Sruth na Maoile (sru nu mwili) (gael) - Sea-stream of the Bald-headland; sea between Ireland and Scotland; anglic. Moyle (poetic).

round up - to collect in a body, to collect or gather up in a round mass or ball

escapology - the methods and technique of escaping, esp. from captivity or danger; the calling of an escapologist (a performer skilled in extricating himself from knots, handcuffs, confinement in a box, etc.) + eschatology - the branch of theology that is concerned with such final things as death and judgment, heaven and hell and the end of the world.

(mailsack)

alack - an exclamation originally of dissatisfaction, reprobation, or deprecation = 'pity or shame that it should be so'.

like the good man you are' (Joyce's note) → Key: John McCormack, His Own Life Story 15: 'McCormack... put an arm on the shoulder of his old-time comrade. "Run on into the house, now, like the good man you are"'.

FDV: We know you were loth to leave us & but, sure, you will turn up some day when your pocket is empty.

inside out - so that the inner side becomes the outer + cnoc (Irish) - hill (anglicised 'knock') + (notebook 1924): 'turn up when his pocket were empty'.

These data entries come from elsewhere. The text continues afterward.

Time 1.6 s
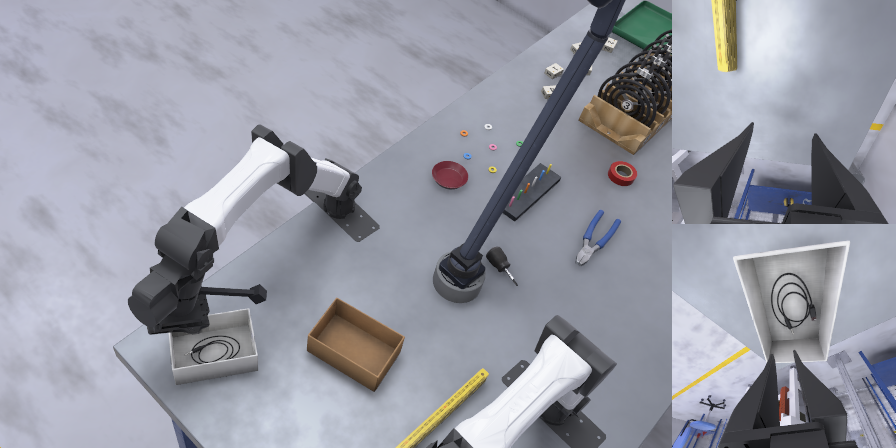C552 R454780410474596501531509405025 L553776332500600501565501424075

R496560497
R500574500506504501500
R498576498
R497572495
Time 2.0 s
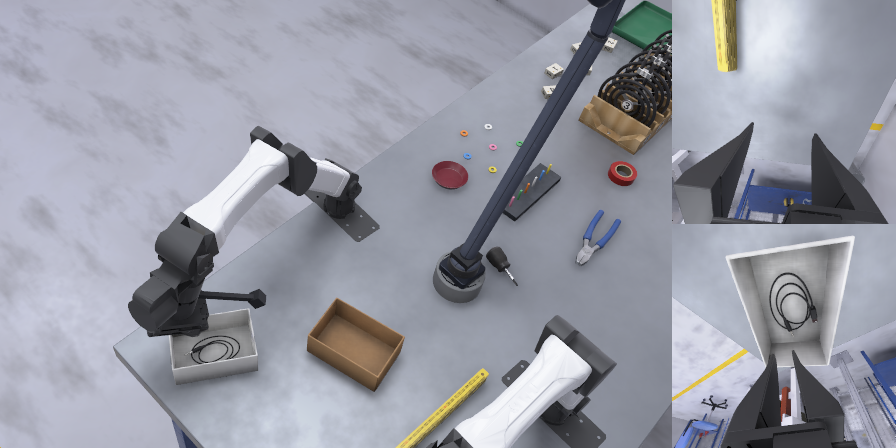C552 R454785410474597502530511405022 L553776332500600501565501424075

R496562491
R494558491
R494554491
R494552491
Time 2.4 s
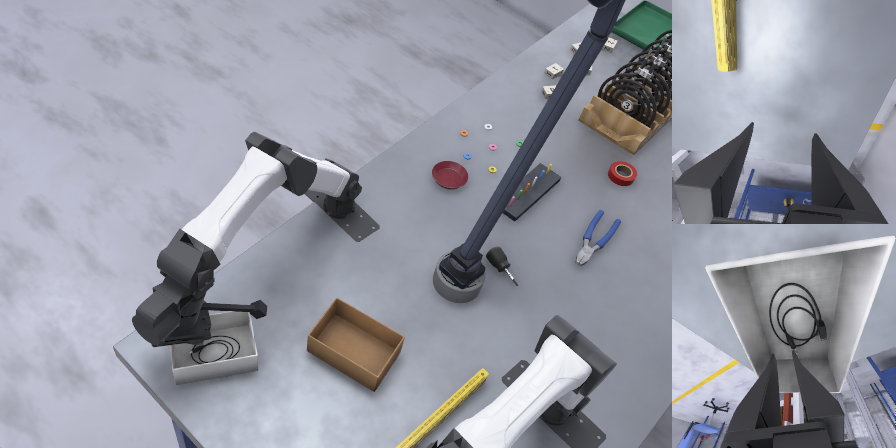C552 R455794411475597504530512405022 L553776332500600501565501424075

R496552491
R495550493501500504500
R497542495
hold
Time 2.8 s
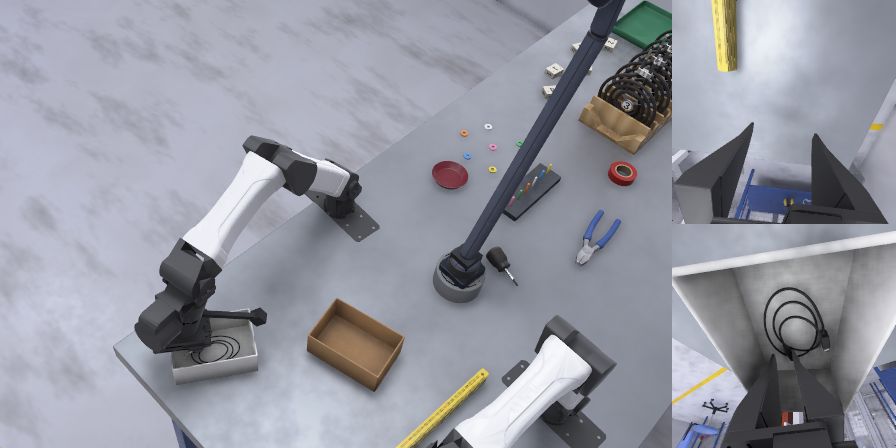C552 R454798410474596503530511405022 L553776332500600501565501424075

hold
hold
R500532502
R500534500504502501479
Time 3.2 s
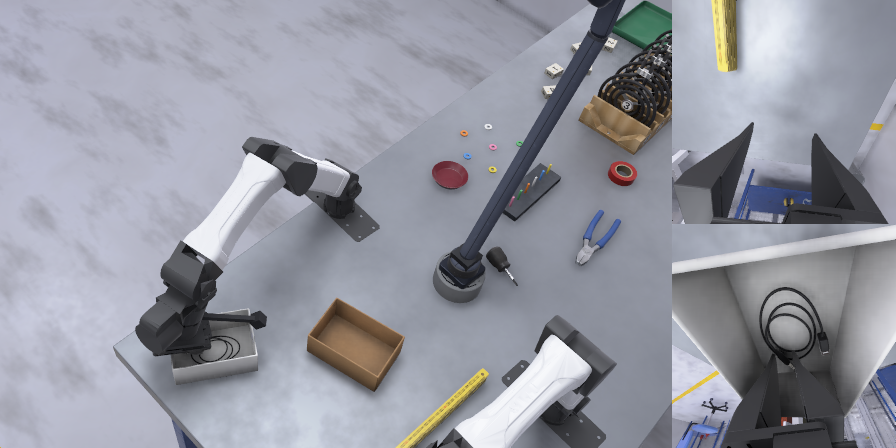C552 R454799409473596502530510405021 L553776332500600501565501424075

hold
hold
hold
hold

remittance - a sum of money sent from one place or person to another; also, the act of sending money, etc., to another place + Joyce's note: 'remittance (man)' → remittance man - an emigrant supported by money sent from home.

timus (gr) - heart

tenant - one who or that which inhabits or occupies any place

tussock - a tuft or clump forming a small hillock of grass, sedge, or the like; the tufted hair-grass, Aira cæspitosa, or other native grass growing in tussocks (PICTURE) + "while daisy winks at her pinker sister among the tussocks" [053.09-.10]

thicket - a dense growth of shrubs, underwood, and small trees (PICTURE) + tramtickets + (feet).

daisy roots (Rhyming Slang) - boots + PICTURE

buttercup - a name popularly applied to species of Ranunculus bearing yellow cup-shaped flowers (PICTURE) + FDV: Anyway may the grass grow quickly under your feet [or the daisies grow lightly over your toes].